The aim of this study was to evaluate the genetic diversity of the Rev protein in different HIV-1 variants in group M through analysis of the sequences available in the Los Alamos National Laboratory HIV Sequence Database.
2. Materials and Methods
2.1. Strategy for Analysis
In this study, consensus sequences of the Rev protein in different clades of HIV-1 group M were generated and compared. In each of the HIV-1 clades (subtypes or CRFs), the level of amino acid (aa) changes, aa diversity, and the protein variability index were calculated and compared in each Rev residue and each region of its domains. Also, aa conservation and changes specific to individual HIV-1 clades (so-called clade-specific amino acid substitutions, CSSs) were calculated, as described in the study by Troyano-Hernaez et al. [26].
2.2. Sequence Dataset Compilation
The complete coding regions of HIV-1 Rev protein sequences in amino acids (aa) were downloaded from the Los Alamos National Laboratory HIV Database (www.hiv.lanl.gov/, accessed on 15 September 2023). The analysis focused on HIV-1 group M sequences; URFs were not included in the current study. Sequence selection was ensured by including only nearly full-length HIV-1 genomes and excluding duplicates (only one sequence per patient), sequences with stop codons (within the limits of Rev sequences to be expressed), and more than 5.0% ambiguous amino acids. The retrieved amino acid sequences were aligned against the HXB2 reference (GenBank accession number K03455) using the ClustalX algorithm and analyzed and trimmed in the MEGA v6.0 software [29]; sequence alignments were further curated manually. As a result, a total of 4962 Rev sequences from 5052 nearly full-length HIV-1 genomes with known collection dates between 1984 and 2023 were retrieved. The GenBank Accession numbers, origin information, and sampling dates of the HIV-1 sequences used in this study are presented in Supplementary Table S1.
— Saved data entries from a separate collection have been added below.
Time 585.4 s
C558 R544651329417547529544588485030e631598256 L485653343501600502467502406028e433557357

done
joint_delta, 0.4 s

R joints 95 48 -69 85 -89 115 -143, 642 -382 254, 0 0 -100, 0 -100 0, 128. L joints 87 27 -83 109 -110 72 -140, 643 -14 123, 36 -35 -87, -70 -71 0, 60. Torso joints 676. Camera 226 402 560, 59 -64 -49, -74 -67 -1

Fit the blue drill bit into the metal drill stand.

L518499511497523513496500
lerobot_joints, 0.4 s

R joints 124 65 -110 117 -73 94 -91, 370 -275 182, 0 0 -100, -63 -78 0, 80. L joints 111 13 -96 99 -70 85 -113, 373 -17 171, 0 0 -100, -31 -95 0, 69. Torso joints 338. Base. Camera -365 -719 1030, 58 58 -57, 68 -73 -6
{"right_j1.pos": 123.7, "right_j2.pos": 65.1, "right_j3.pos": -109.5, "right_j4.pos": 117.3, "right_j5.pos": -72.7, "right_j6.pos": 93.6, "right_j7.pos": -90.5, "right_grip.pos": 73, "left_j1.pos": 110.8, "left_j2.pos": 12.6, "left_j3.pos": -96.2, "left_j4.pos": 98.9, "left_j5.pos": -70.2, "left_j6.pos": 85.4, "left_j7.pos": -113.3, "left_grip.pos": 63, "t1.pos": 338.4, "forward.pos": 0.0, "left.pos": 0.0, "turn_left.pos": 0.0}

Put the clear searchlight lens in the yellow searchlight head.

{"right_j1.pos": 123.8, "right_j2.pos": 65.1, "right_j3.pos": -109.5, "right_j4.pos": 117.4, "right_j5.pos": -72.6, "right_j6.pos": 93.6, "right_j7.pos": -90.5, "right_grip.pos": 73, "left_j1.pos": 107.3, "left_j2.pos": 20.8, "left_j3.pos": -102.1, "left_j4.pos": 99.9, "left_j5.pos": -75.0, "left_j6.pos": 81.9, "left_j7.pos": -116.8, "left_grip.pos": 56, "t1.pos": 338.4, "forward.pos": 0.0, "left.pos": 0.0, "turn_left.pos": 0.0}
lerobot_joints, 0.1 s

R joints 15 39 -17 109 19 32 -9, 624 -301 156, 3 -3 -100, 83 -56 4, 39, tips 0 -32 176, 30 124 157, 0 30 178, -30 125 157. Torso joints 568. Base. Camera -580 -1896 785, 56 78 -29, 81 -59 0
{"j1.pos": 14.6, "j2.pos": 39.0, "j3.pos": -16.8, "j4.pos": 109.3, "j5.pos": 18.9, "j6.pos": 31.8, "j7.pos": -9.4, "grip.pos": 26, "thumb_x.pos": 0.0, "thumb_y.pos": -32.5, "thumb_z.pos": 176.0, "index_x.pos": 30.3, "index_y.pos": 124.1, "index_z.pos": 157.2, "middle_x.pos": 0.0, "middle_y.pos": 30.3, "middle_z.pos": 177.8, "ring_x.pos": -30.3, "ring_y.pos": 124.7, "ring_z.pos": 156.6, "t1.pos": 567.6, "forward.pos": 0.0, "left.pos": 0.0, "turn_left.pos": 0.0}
2.3. Consensus Calculation
Consensus sequence calculations were performed using the Consensus Maker tool available at https://www.hiv.lanl.gov/content/sequence/CONSENSUS/consensus.html (accessed on 15 September 2023), using all downloaded sequences per HIV-1 clade. More than three sequences were used per HIV-1 clade to generate consensus sequences, making it possible to assign the most common amino acid state to each site, with no gap removal. The Group M consensus was calculated using all HIV-1 clade consensuses.
2.4. Amino Acid Frequencies and Diversity
The VESPA tool, available at https://www.hiv.lanl.gov/content/sequence/VESPA/vespa.html (accessed on 15 September 2023), was used to calculate the frequency of each amino acid at each position in an alignment. It compares two groups of sequences and looks for a “signature” pattern or the set of amino acids that are conserved in each set but differ between sets, as well as determines distinguishing amino acids and calculates their frequencies in each set. The consensus sequence was used as a background set for intra-set analysis. The amino acid divergence (substitutions per site) in each region was calculated in MEGA5 using the Jones–Taylor–Thornton (JTT) matrix-based model plus the Gamma model. Pairwise alignments were ignored in insertions and deletions of individual HIV-1 sequences that were not included in a consensus.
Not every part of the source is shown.